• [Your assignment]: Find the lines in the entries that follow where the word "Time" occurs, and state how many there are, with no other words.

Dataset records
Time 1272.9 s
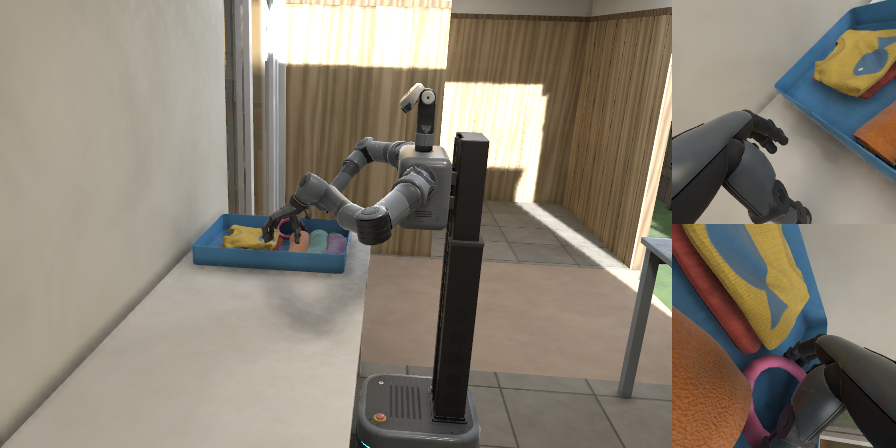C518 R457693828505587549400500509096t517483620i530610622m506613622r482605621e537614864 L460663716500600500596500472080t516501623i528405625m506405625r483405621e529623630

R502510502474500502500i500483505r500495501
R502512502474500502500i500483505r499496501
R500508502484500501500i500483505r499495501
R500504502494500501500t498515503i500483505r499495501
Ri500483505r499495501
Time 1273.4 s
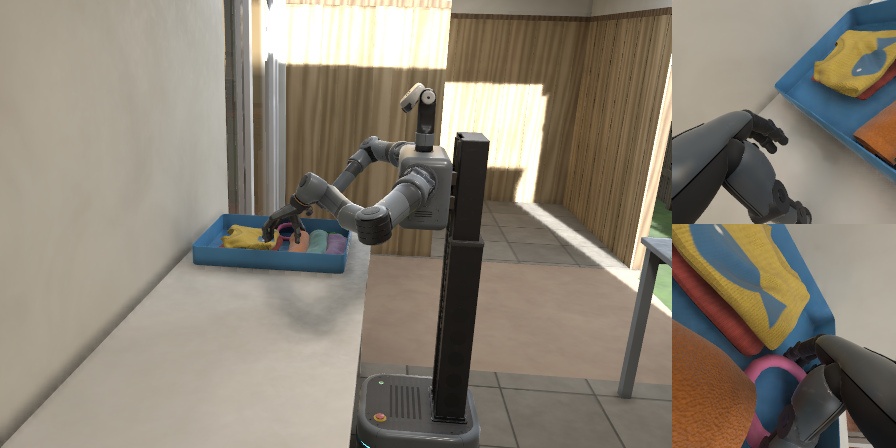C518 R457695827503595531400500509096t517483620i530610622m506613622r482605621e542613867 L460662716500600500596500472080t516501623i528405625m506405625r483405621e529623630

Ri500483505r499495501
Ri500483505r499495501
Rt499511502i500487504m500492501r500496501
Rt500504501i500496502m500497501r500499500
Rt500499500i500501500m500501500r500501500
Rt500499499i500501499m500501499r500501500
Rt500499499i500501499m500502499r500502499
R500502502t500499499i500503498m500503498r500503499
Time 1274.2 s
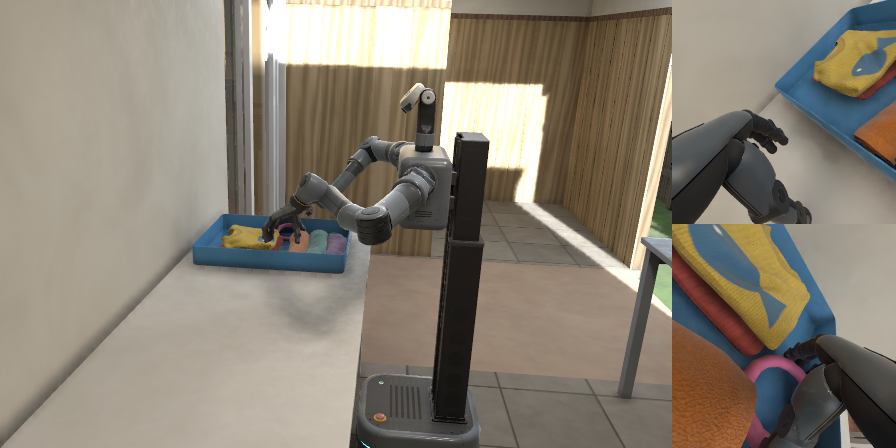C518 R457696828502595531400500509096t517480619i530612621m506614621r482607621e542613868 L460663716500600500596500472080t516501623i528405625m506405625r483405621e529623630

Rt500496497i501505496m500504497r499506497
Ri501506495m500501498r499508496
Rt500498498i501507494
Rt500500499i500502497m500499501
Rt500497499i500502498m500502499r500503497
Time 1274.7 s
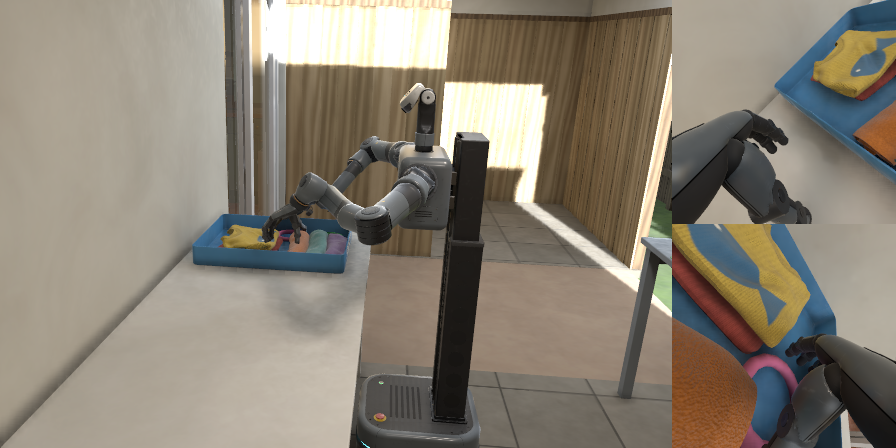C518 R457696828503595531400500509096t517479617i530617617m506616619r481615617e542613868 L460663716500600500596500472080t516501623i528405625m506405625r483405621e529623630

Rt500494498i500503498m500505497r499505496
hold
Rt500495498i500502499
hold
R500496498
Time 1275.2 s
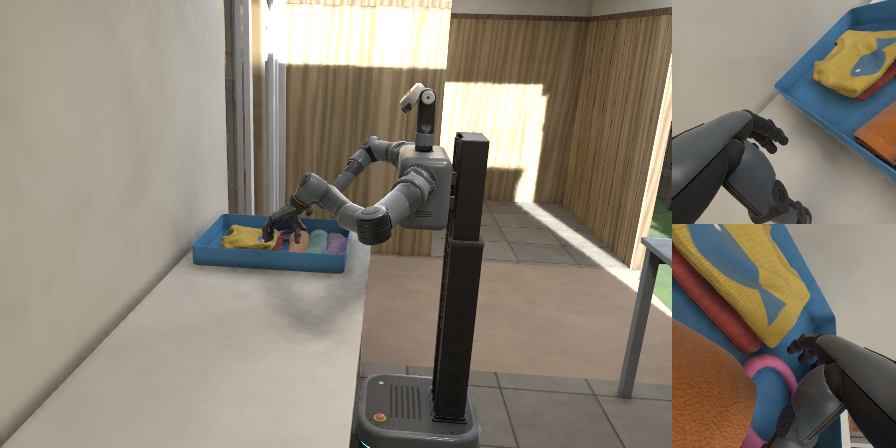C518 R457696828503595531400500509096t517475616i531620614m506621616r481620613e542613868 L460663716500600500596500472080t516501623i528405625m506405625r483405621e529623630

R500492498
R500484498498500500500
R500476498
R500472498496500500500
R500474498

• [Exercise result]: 5